Saat ini telah menjadi
trend baru di kalangan masyarakat, yang kemudian melahirkan tradisi baru
dikalangan atas masyarakat minangkabau – melalui pennyelenggaraan upacara
tertentu seperti perhelatan. Anak laki-laki yang sudah dikhitankan itu
didudukkan di sebuah pelaminan seperti pengantin.
Sebenarnya ini
bukanlah kebiasaan yang menjadi tradisi dalam masyarakat minangkabau namun
keboleh jadian bahwa tradisi merupakan hasil asimilisai dari berbagai etnis
yang hidup di Indonesia. Ssuatu saat akan menjadi tradisi pula dikalangan
masyarakat minangkabau.
5. Masa Mengaji di Surau dan upacara masa remaja
laki-laki :
Surau mengandung
tempat tinggal dan tempat pembelajaran bagi anak laki disaat ia remaja.

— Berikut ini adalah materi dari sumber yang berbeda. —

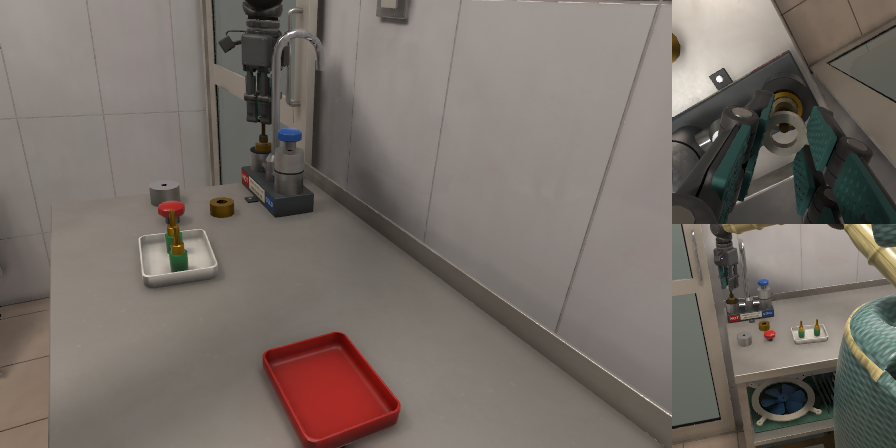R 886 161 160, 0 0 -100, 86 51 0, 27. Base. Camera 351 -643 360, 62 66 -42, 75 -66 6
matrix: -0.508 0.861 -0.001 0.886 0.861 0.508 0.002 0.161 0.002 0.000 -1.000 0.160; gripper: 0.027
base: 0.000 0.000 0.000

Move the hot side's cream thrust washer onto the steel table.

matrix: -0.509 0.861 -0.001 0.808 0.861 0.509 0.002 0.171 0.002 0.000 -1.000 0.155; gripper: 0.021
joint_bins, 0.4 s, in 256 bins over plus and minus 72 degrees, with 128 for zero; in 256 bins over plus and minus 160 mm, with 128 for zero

Setelah
melalui upacara-upacara pada masa kehamilan dan sampai lahir dan seterusnya
maka dilanjutkan dengan acara-acara semasa remaja dan terutama sekali bagi anak
laki-laki. Pada masa remaja ada pula acara-acara yang dilakukan berkaitan
dengan ilmu pengetahuan adat dan agama. Upacara-upacara semasa remaja ini
adalah sbb:
1. Manjalang guru
(menemui guru) untuk belajar. Orang tua atau mamak menemui guru tempat anak
kemenakannya menuntut ilmu. Apakah guru dibidang agama atau adat. Anak atau
keponakannya diserahkan untuk dididik sampai memperoleh ilmu pengetahuan yang
diingini.
2. Balimau.
Biasanya murid yang dididik mandi berlimau dibawah bimbingan gurunya. Upacara
ini sebagai perlambang bahwa anak didiknya dibersihkan lahirnya terlebih dahulu
kemudian diisi batinnya dengan ilmu pengetahuan.
3. Batutue
(bertutur) atau bercerita. Anak didik mendapatkan pengetahuan dengan cara
gurunya bercerita. Di dalam cerita terdapat pengajaran adat dan agama.
4. Mengaji adat
istiadat. Didalam pelajaran ini anak didik mendapat pengetahuan yang berkaitan
dengan Tambo Alam Minangkabau dan Tambo Adat.
5. Baraja tari sewa
dan pancak silek (belajar tari sewa dan pencak silat). Untuk keterampilan dan
ilmu beladiri maka anak didik berguru yang sudah kenamaan.
6. Mangaji halal jo
haram (mengaji halal dengan haram). Pengetahuan ini berkaitan dengan pengajaran
agama.
7. Mengaji nan
kuriek kundi nan merah sago, nan baiek budi nan indah baso (mengaji yang kurik
kundi nan merah sago, yang baik budi nan indah baso), pengajaran yang berkaitan
dengan adat istiadat dan moral.
8. Tamat Kaji
(khatam Qur’an) :
Biasanya seseorang
yang telah menamatkan kaji (khatam Qur’an), maka terlebih dahulu dilakukan
pengujian terhadap kemampuan membaca itu dihadapan majelis Surau. Seorang akan
mendengar kemampuan tajwit dan makhraj untuk meyakini bahwa seorang anak yang
telah menamatkan AlQur’an itu, telah lulus didalam pengkhataman Al Qur’an nya.
Sebagai rasa
syukur, maka para jemaah di Surau itu akan merayakan dalam bentuk pemberian doa
selamat kepada si murid. Umumnya beberapa kekeluarga di Minangkabau secara
kolektif dan bersama menyediakan penganan khas daerah setempat.
7. Melepas Pergi
Merantau : dibahas pada mengapa “ orang minang pergi merantau”.
II. PERKAWINAN :
Menikah : dibahas
secara rinci dalam kategori “ Adat Perkawinan
Pada umumnya
masyarakat Minangkabau beragama Islam, oleh karena itu dalam masalah nikah
kawin sudah tentu dilakukan sepanjang Syarak. Dalam pelaksanaan nikah kawin
dikatakan “nikah jo parampuan, kawin dengan kaluarga”. Dengan pengertian ijab
kabul dengan perantaraan walinya sepanjang Syarak, namun pada hakekatnya
mempertemukan dua keluarga besar, dua kaum, malahan antara keluarga nagari.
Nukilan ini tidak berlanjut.